Her mother was killed on the spot. The car flipped, and she was thrown out and landed in the neighboring field, where she died. Her father lingered on for a week, hovering between life and death. Laetitia barely left his bedside, snatching a few hours here and there to sneak home and sleep, shower, change clothes.
And to meet David.
It was love at first sight. She was sitting in the corridor while her father was in the operating room, and though her face was etched with grief, her eyes red with weeping, and her nose raw from being dabbed with tissues, David could not help but find her touching and ravishingly beautiful. He felt an irrepressible urge to reach out and help her through the ordeal, and maybe, to walk with her a little way on her bereavement journey.
The following months were a strange experience for Laetitia. The fathomless pain of losing her parents waged a merciless battle with the giddy joy of falling deeply in love. She was an only child: the sole family she had left were a distant uncle and two cousins she had not seen since childhood. She grasped the hand David held out to her like a life raft in the middle of the ocean. At first, she did not know where it would lead, and she felt corrosive guilt about wanting the man she met at her dying father’s bedside, daydreaming about him rather than mourning her parents. She’d catch herself smiling, fantasizing . . . and yet also blaming him for being there, as if he had come to turn her away from her grief. Hating him for something that was so good for her.

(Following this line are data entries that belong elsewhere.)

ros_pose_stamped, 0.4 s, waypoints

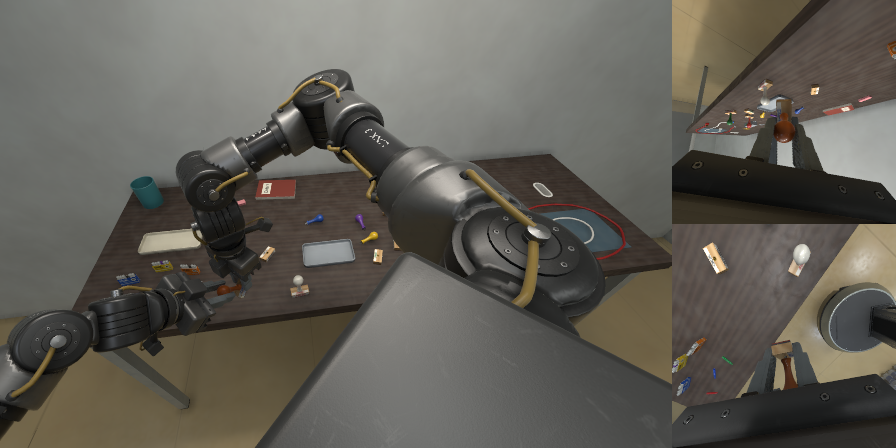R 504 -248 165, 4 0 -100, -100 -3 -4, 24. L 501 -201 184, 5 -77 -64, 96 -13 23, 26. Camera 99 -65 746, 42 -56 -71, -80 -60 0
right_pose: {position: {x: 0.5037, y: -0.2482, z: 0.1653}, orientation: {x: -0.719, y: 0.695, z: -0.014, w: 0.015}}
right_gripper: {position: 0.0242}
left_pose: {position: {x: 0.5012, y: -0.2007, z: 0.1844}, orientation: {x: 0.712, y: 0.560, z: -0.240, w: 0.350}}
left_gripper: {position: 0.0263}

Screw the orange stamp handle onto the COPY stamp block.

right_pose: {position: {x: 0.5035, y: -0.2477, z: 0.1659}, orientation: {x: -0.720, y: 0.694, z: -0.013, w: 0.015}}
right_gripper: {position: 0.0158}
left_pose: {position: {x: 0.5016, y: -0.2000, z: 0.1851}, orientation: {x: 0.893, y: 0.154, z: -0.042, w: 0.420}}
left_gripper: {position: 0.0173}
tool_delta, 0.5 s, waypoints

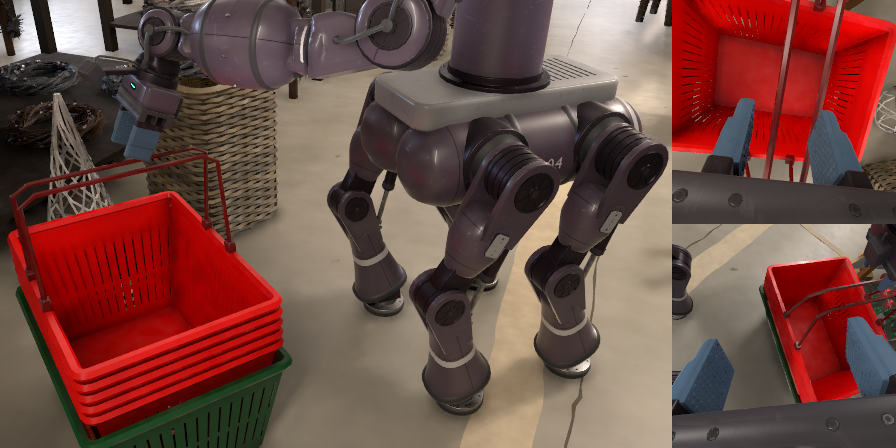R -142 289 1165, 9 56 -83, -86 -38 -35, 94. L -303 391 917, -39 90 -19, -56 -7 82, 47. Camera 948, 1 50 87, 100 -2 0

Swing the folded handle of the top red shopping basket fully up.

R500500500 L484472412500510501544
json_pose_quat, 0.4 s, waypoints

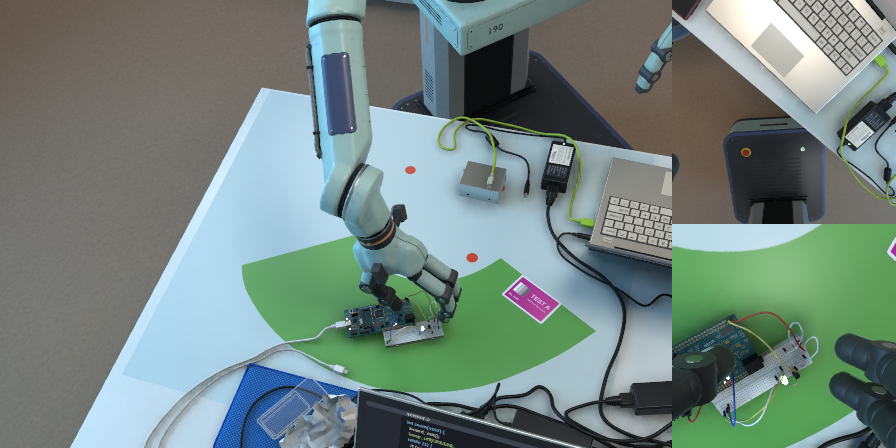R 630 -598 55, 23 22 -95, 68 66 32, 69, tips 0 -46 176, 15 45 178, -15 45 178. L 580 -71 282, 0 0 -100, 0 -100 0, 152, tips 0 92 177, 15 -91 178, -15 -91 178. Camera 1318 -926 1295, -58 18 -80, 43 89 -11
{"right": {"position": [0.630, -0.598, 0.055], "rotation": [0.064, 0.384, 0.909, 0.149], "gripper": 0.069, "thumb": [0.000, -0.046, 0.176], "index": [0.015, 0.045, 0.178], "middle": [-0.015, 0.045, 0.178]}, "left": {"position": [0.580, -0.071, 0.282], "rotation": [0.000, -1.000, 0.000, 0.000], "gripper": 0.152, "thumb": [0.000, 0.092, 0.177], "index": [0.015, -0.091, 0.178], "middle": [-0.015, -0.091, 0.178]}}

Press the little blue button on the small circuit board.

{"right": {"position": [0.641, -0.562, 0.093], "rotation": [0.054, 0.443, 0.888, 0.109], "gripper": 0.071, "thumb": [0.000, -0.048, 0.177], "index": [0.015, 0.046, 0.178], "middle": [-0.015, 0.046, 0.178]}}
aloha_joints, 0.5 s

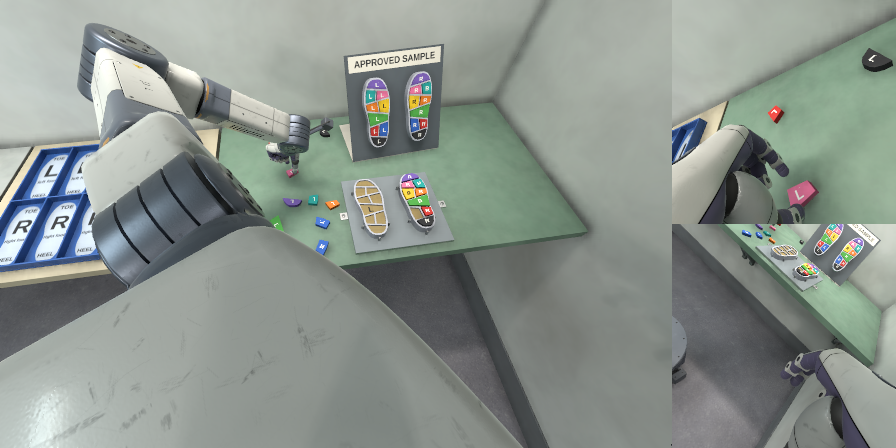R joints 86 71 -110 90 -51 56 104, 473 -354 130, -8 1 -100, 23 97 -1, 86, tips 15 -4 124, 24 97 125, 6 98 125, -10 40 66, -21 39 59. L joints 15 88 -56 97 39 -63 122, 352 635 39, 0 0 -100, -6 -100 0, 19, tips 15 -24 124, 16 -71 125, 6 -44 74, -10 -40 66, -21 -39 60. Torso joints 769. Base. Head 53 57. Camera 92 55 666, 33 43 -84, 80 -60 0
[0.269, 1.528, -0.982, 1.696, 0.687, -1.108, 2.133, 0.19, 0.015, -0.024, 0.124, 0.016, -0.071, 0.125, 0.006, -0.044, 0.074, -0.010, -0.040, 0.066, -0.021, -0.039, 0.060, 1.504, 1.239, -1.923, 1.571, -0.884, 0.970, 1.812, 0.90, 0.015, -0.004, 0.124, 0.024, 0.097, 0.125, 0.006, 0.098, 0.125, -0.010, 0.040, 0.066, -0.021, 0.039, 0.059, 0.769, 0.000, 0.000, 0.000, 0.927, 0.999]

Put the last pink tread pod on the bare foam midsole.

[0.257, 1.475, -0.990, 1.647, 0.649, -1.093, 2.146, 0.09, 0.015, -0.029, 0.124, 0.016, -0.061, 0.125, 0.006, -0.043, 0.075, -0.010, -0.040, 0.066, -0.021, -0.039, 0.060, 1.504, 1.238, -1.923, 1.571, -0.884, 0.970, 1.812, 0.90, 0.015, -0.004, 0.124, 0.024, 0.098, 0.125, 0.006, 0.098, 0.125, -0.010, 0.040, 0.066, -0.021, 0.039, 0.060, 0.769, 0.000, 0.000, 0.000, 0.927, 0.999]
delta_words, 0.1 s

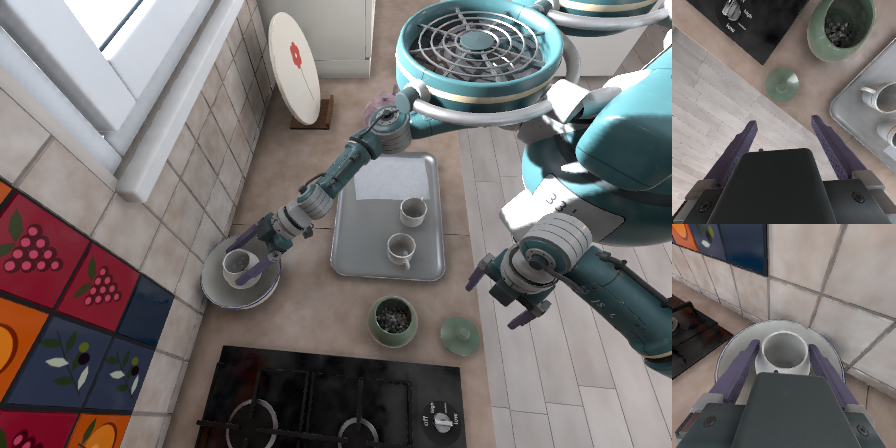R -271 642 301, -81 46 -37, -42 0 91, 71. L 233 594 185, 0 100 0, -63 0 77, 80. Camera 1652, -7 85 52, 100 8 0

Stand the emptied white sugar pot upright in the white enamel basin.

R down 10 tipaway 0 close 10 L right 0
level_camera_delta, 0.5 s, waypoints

A one-way street. Deviations and detours. It took them some time to find their footing and move forward—or at least try—together.
Eighteen months later, they moved into Laetitia’s parents’ house, her childhood home. She could not face the idea of selling it or renting it out. She could not picture strangers taking ownership of the walls that held so many of her memories and her family story. And now that she, like David, had no family, they decided to build a new one of their very own.
David had absolute faith in this new start. A second chance. They were on the best path, no question. Together they would conquer mountains, hand in hand. It would be a wonderful journey. For the first time in forever, David felt serene about the future. But he was forgetting one detail.
Whatever you do, whatever milestones you pass on the way, at the end of the road you’ll always end up in the same place.